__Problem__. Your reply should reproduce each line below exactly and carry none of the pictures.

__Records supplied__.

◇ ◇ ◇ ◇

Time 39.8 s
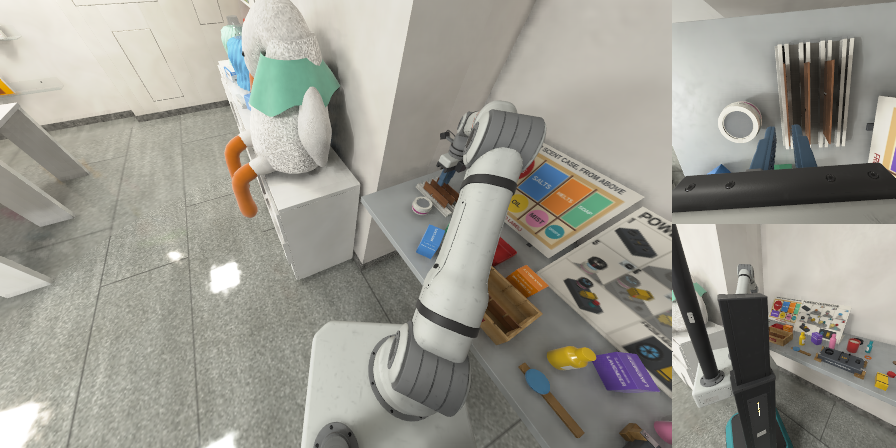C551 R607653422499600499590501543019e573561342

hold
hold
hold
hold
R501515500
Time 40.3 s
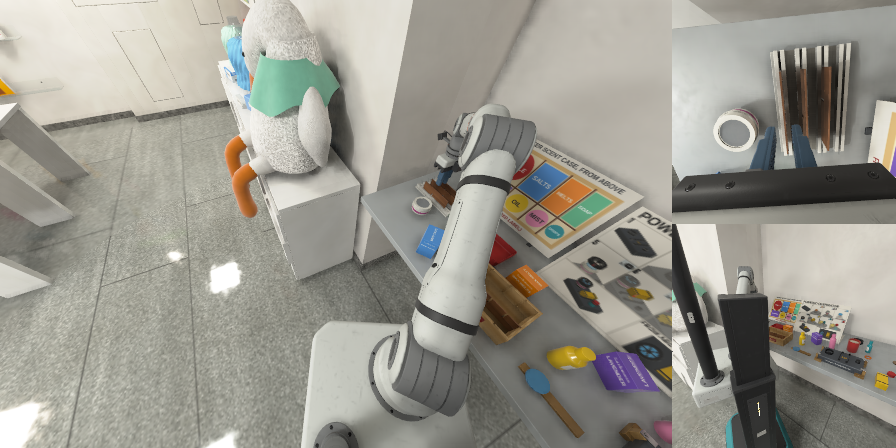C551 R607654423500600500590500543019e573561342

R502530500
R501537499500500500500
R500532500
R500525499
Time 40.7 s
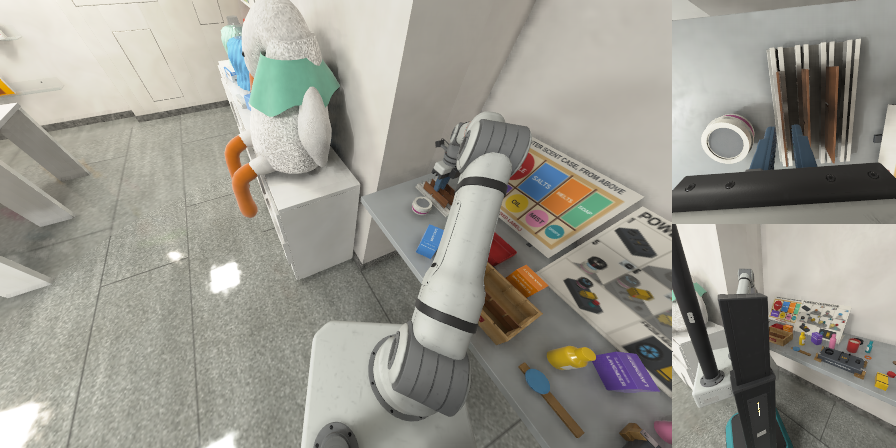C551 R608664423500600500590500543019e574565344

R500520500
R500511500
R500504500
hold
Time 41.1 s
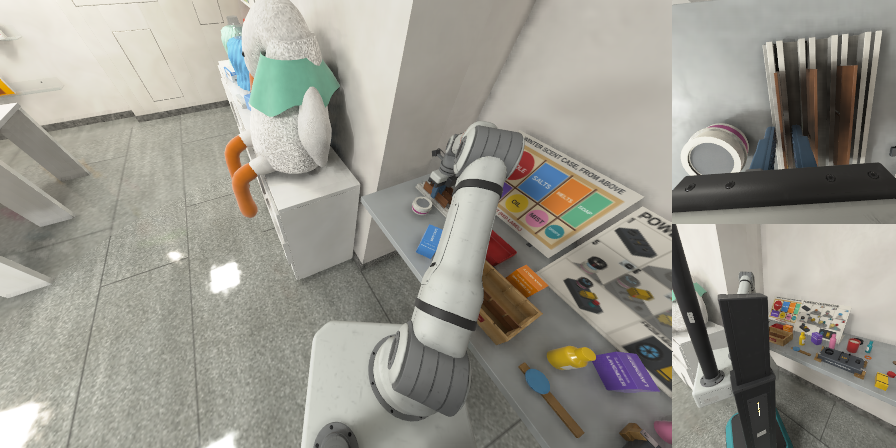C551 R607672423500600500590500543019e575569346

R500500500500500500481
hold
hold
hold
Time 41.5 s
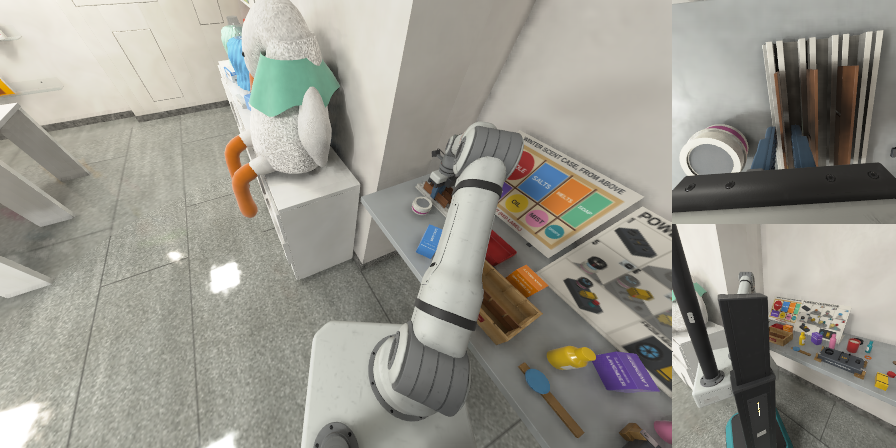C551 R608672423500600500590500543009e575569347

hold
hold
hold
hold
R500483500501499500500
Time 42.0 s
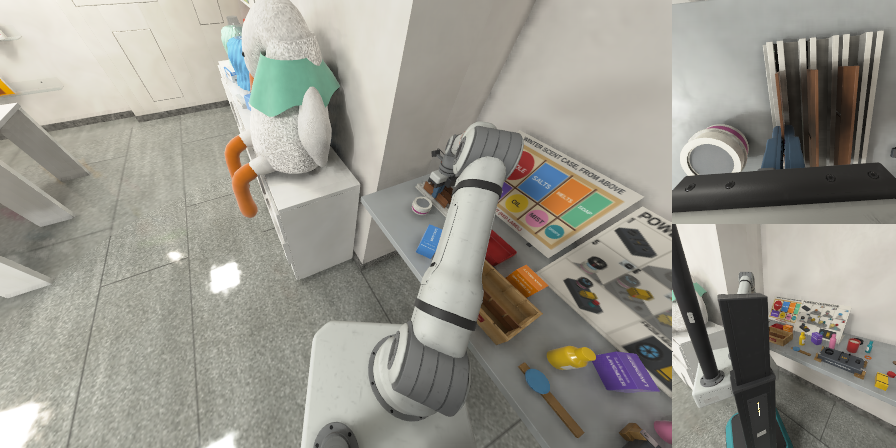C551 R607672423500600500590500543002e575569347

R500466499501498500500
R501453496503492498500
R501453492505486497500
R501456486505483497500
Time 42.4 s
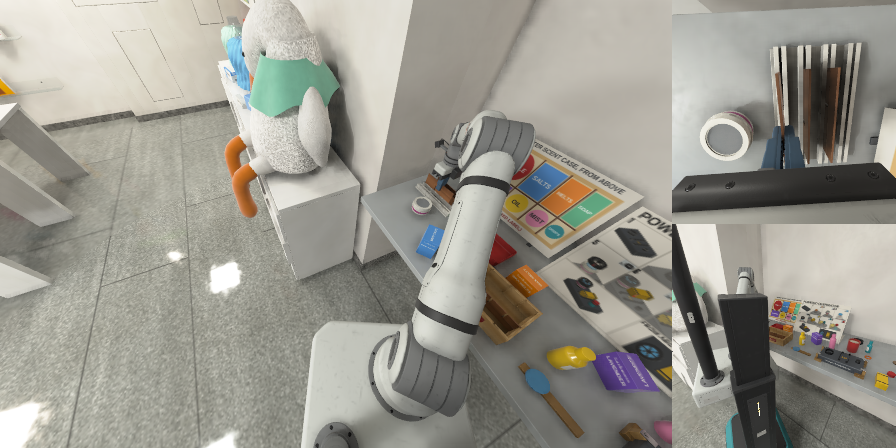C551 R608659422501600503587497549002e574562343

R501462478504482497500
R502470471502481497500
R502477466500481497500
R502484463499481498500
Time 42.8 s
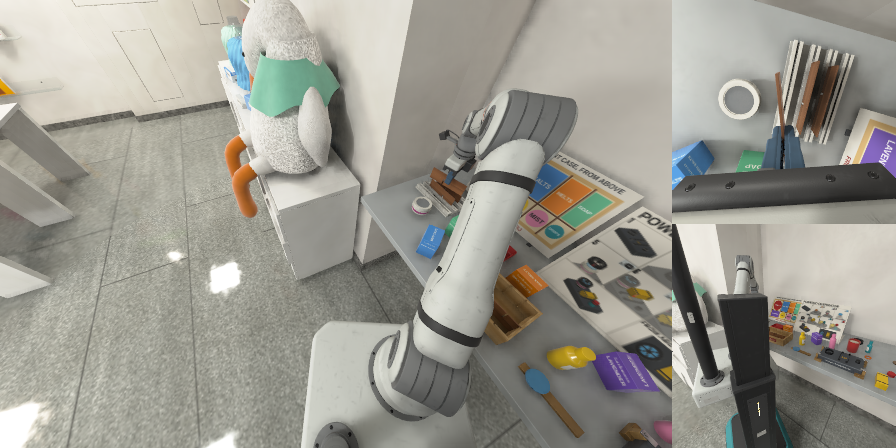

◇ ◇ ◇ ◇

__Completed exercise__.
Time 39.8 s
C551 R607653422499600499590501543019e573561342

hold
hold
hold
hold
R501515500
Time 40.3 s
C551 R607654423500600500590500543019e573561342

R502530500
R501537499500500500500
R500532500
R500525499
Time 40.7 s
C551 R608664423500600500590500543019e574565344

R500520500
R500511500
R500504500
hold
Time 41.1 s
C551 R607672423500600500590500543019e575569346

R500500500500500500481
hold
hold
hold
Time 41.5 s
C551 R608672423500600500590500543009e575569347

hold
hold
hold
hold
R500483500501499500500
Time 42.0 s
C551 R607672423500600500590500543002e575569347

R500466499501498500500
R501453496503492498500
R501453492505486497500
R501456486505483497500
Time 42.4 s
C551 R608659422501600503587497549002e574562343

R501462478504482497500
R502470471502481497500
R502477466500481497500
R502484463499481498500
Time 42.8 s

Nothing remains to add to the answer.